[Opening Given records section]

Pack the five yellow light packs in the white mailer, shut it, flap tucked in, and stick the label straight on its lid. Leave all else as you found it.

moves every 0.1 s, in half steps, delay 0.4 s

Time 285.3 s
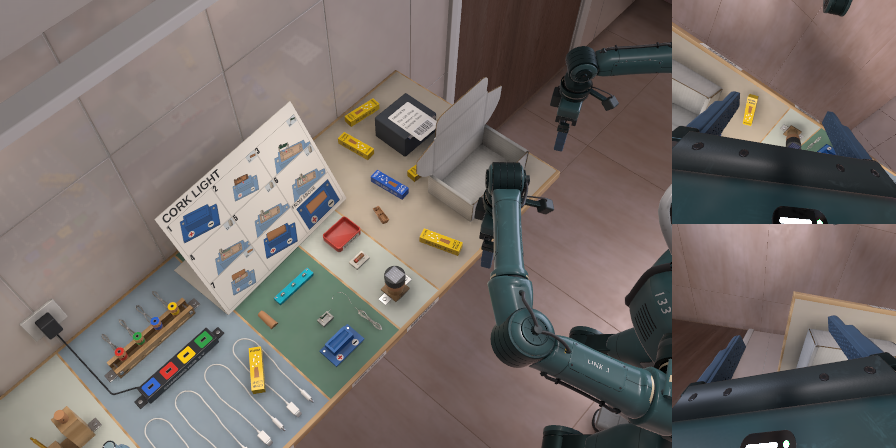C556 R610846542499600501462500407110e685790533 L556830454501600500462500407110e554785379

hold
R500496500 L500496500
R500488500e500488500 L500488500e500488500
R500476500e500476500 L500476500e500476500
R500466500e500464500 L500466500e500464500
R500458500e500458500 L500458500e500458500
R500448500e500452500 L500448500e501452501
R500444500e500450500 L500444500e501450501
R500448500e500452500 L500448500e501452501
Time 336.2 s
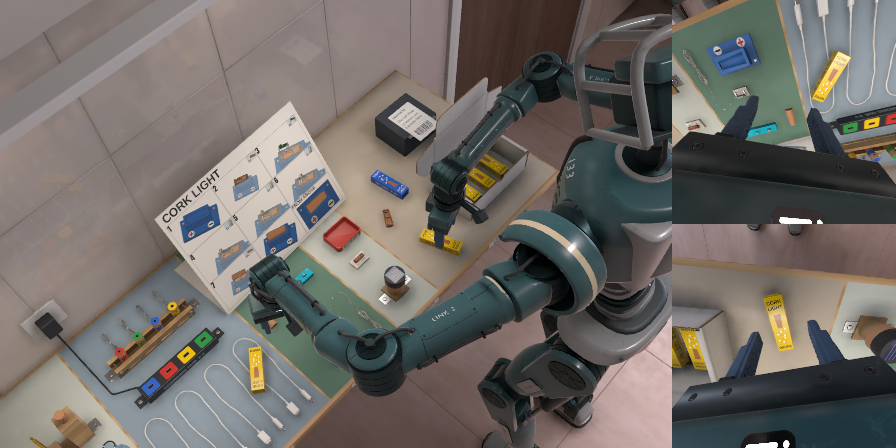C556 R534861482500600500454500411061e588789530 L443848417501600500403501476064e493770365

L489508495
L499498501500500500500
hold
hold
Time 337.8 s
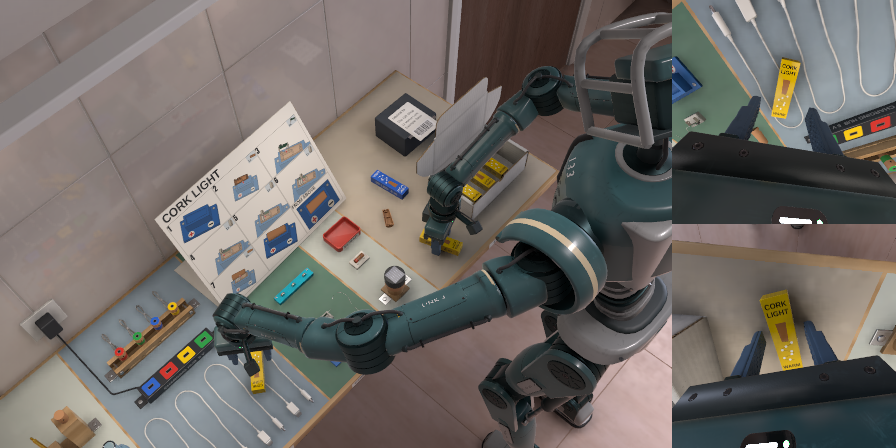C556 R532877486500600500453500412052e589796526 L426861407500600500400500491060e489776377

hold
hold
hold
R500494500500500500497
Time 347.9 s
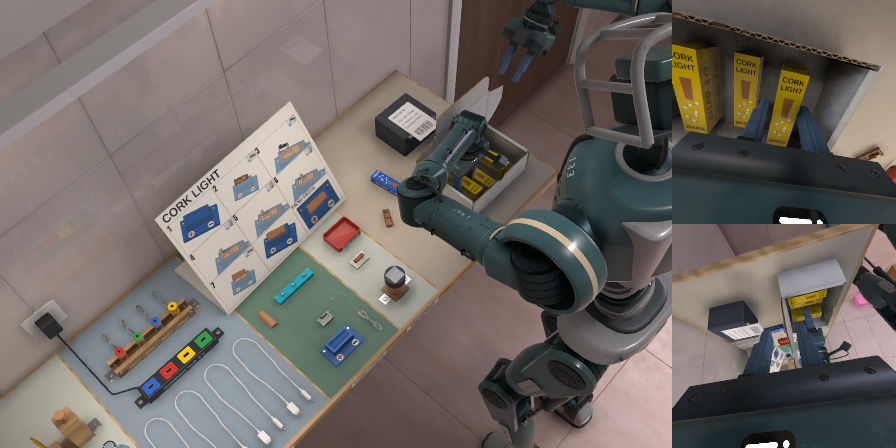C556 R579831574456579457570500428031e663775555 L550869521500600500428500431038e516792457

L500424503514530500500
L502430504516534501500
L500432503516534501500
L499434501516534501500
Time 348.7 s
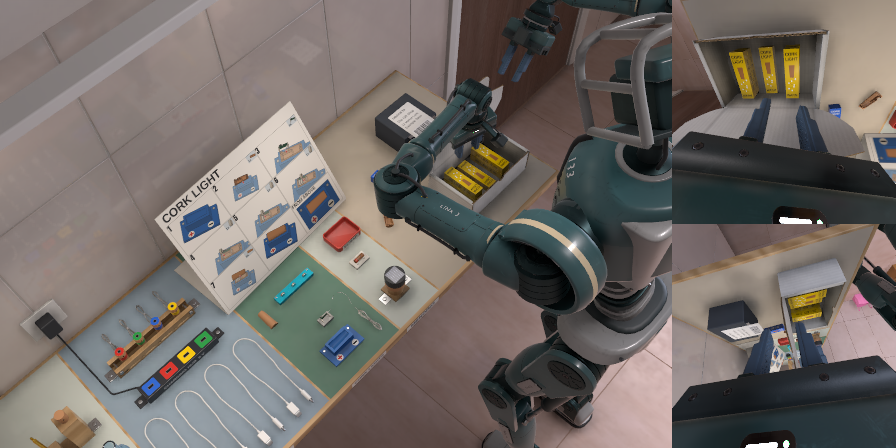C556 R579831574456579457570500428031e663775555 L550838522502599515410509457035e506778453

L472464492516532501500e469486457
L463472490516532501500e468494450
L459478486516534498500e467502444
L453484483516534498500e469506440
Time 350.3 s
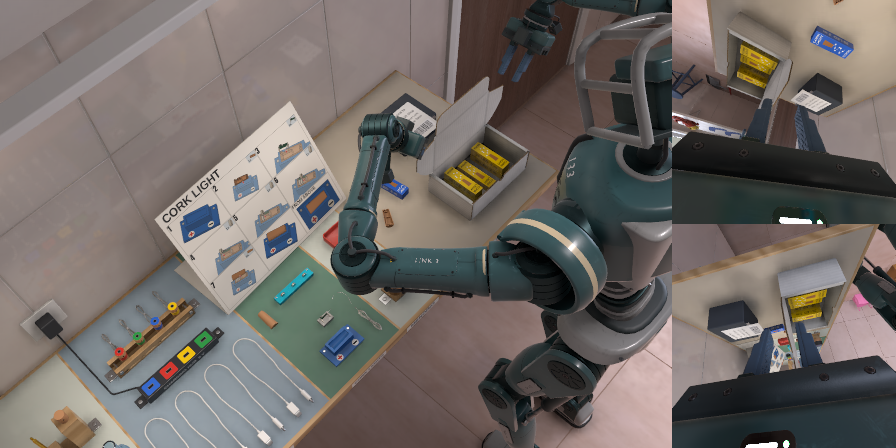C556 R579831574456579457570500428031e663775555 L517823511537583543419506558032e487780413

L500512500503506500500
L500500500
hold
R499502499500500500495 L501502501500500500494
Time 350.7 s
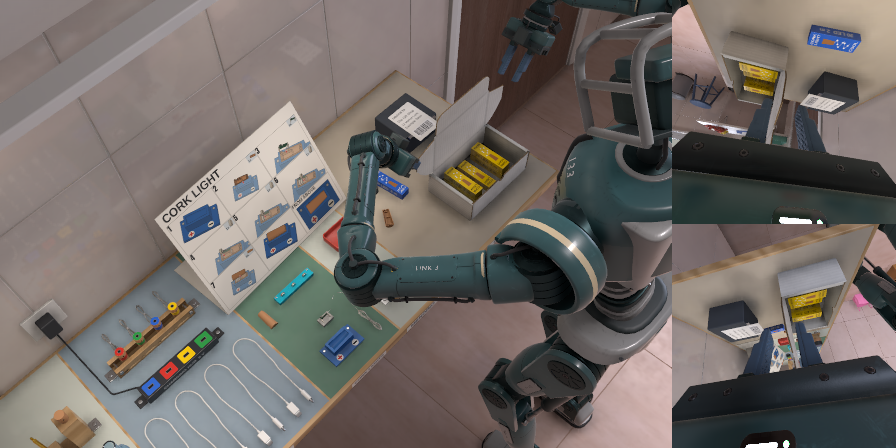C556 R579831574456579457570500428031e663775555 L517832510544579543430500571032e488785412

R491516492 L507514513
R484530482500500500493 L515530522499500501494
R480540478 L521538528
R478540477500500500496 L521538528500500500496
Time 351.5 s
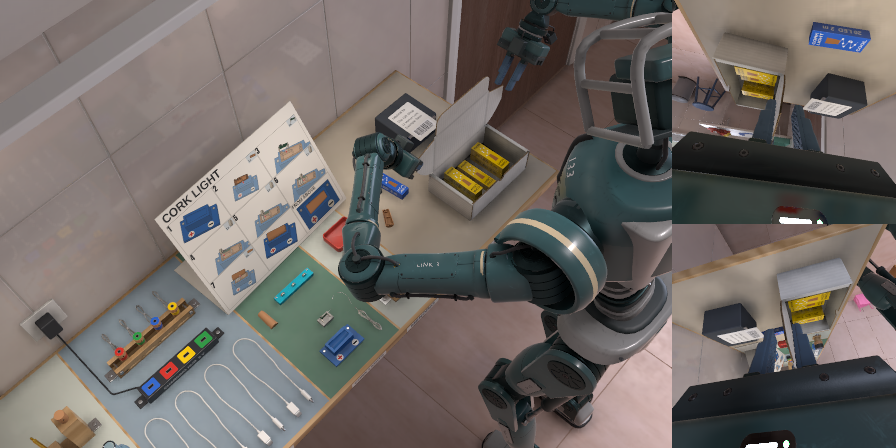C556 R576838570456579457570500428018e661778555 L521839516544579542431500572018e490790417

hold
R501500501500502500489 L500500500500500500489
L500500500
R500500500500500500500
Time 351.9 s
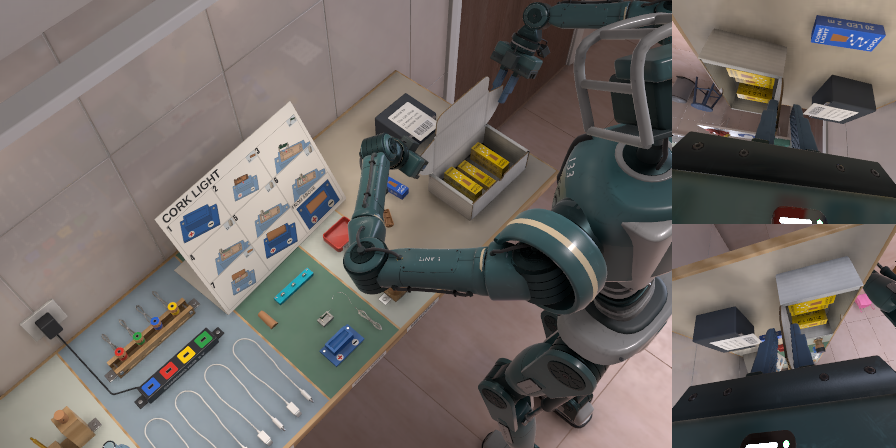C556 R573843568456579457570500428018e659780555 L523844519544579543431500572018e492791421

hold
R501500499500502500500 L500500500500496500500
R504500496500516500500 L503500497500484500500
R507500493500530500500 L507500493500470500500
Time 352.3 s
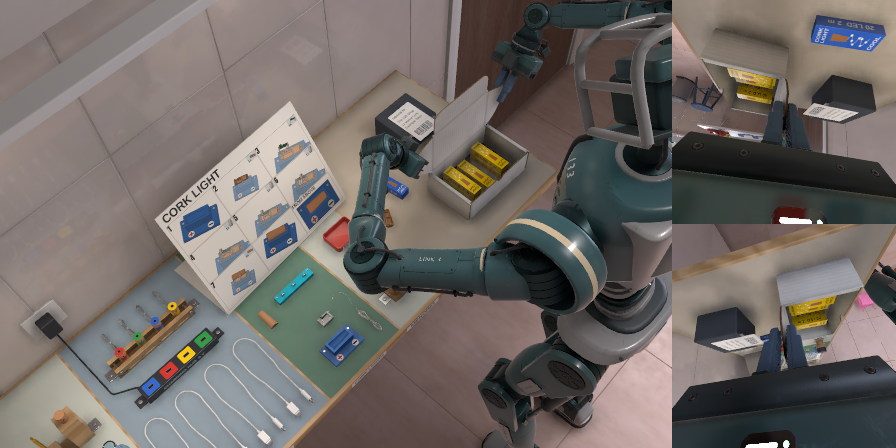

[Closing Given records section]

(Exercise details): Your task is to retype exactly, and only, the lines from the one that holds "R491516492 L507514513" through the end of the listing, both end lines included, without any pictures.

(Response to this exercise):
R491516492 L507514513
R484530482500500500493 L515530522499500501494
R480540478 L521538528
R478540477500500500496 L521538528500500500496
Time 351.5 s
C556 R576838570456579457570500428018e661778555 L521839516544579542431500572018e490790417

hold
R501500501500502500489 L500500500500500500489
L500500500
R500500500500500500500
Time 351.9 s
C556 R573843568456579457570500428018e659780555 L523844519544579543431500572018e492791421

hold
R501500499500502500500 L500500500500496500500
R504500496500516500500 L503500497500484500500
R507500493500530500500 L507500493500470500500
Time 352.3 s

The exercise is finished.